Department of Internal Medicine 3, University of Erlangen-Nuremberg, Erlangen, Germany.
Clin Exp Rheumatol. 2009 Jul-Aug;27(4 Suppl 55):S33-5.
Although both rheumatoid arthritis (RA) and ankyosing spondylitis (AS) belong to the group of chronic inflammatory rheumatic diseases, they are quite different regarding mechanisms of inflammation and repair. While RA is an erosive destructive disease with the synovium as the primary site of inflammation, the immune response in AS takes place primarily at the cartilage/bone interface, and the pathological but also the clinical picture is determined by an until not yet well defined interaction between inflammation and new bone formation. Most recently, first insights into the molecular mechanisms between inflammation and bone destruction or new bone formation could be obtained. Key molecules involved in bone homeostasis seem to differ between RA and AS patients. While the molecules sclerostin and dickkopf 1, both inhibitors of osteoblasts, are elevated in RA they are found to be rather low in AS. It can be expected that the rapidly expanding new field of osteoimmunology will help to clarify the pathogenesis of the these two diseases with possible implications for new treatment targets.

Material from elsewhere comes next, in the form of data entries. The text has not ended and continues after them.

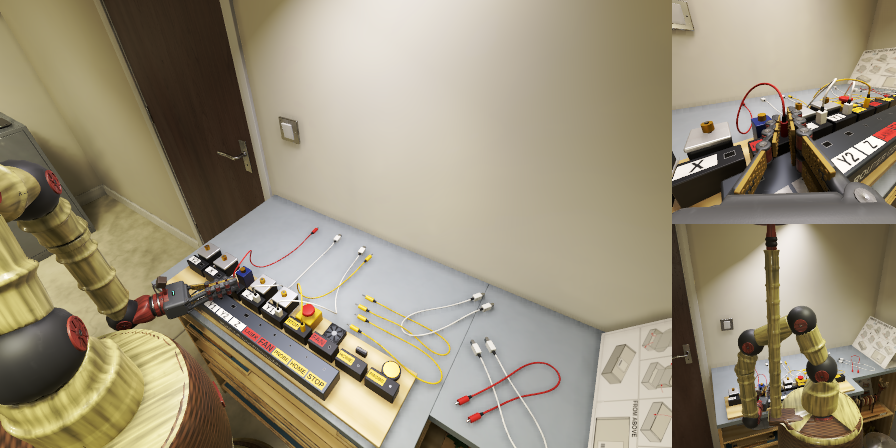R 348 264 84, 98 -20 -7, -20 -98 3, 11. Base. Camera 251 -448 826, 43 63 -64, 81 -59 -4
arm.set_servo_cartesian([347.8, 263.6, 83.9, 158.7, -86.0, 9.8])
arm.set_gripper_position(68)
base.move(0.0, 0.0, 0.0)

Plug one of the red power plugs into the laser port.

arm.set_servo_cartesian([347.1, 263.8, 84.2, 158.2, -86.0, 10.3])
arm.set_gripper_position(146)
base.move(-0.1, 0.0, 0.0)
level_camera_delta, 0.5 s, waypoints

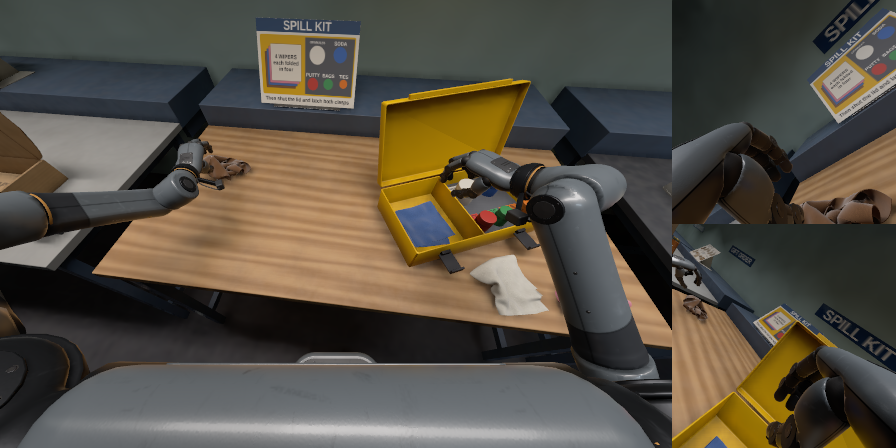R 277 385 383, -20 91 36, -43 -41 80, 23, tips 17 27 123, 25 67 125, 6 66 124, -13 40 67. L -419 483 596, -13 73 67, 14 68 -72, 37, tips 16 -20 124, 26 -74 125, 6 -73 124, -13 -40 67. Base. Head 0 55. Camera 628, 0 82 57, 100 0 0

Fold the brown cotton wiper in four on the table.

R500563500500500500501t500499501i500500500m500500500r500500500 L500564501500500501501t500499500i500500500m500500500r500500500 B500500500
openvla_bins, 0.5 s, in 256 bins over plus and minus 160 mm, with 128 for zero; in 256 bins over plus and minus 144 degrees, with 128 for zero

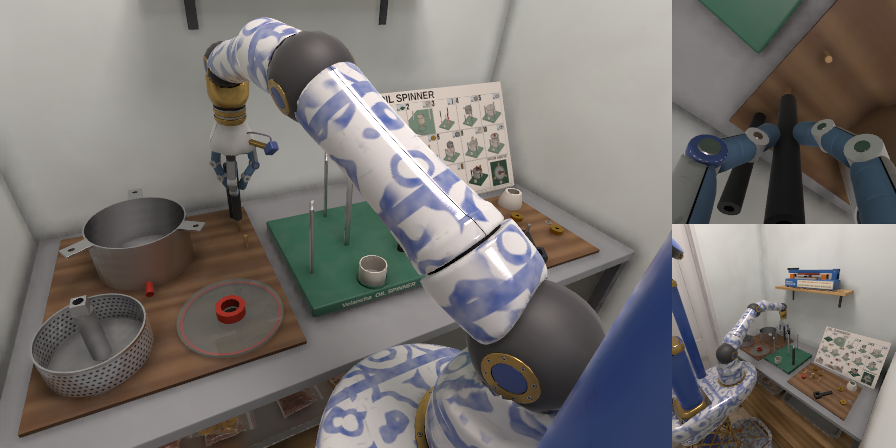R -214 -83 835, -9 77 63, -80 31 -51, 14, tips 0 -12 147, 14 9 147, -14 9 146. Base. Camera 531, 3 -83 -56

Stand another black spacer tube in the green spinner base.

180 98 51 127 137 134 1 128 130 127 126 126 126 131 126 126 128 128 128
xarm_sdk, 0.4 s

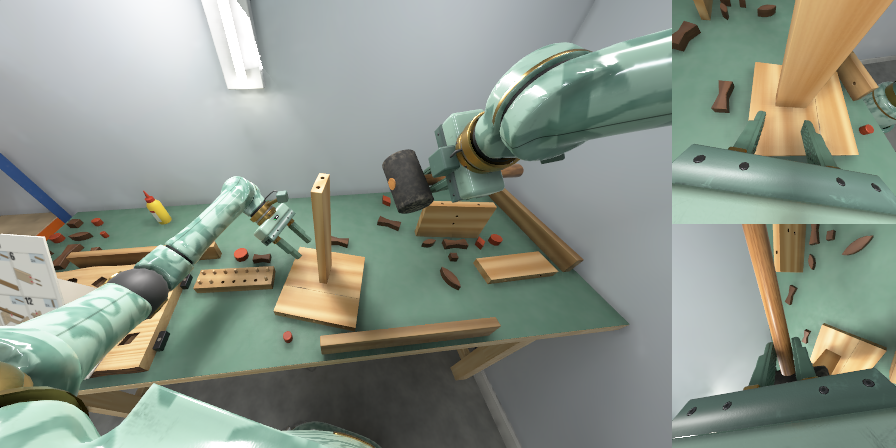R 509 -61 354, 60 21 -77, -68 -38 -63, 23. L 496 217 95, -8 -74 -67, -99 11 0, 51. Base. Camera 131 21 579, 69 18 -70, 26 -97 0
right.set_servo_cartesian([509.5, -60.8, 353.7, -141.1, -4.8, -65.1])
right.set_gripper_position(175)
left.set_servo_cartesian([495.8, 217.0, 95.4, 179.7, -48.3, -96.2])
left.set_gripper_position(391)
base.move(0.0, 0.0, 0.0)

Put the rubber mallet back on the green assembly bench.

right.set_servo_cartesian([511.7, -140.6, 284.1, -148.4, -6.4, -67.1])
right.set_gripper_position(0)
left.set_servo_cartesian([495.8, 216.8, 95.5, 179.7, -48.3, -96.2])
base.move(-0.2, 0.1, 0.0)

虽然类风湿关节炎(RA)和强直性脊柱炎(AS)都属于慢性炎症性风湿病,但它们在炎症和修复机制方面存在很大差异。RA 是一种侵蚀性破坏性疾病,以滑膜为主要炎症部位,而 AS 中的免疫反应主要发生在软骨/骨界面,其病理表现和临床表现主要由炎症和新骨形成之间尚未明确的相互作用决定。最近,人们对炎症和骨破坏或新骨形成之间的分子机制有了初步的了解。参与骨稳态的关键分子似乎在 RA 和 AS 患者之间存在差异。虽然 RA 患者中骨形成抑制剂骨硬化素和 Dickkopf 1 升高,但在 AS 患者中它们的水平较低。预计骨免疫学这一快速发展的新领域将有助于阐明这两种疾病的发病机制,为新的治疗靶点提供可能的依据。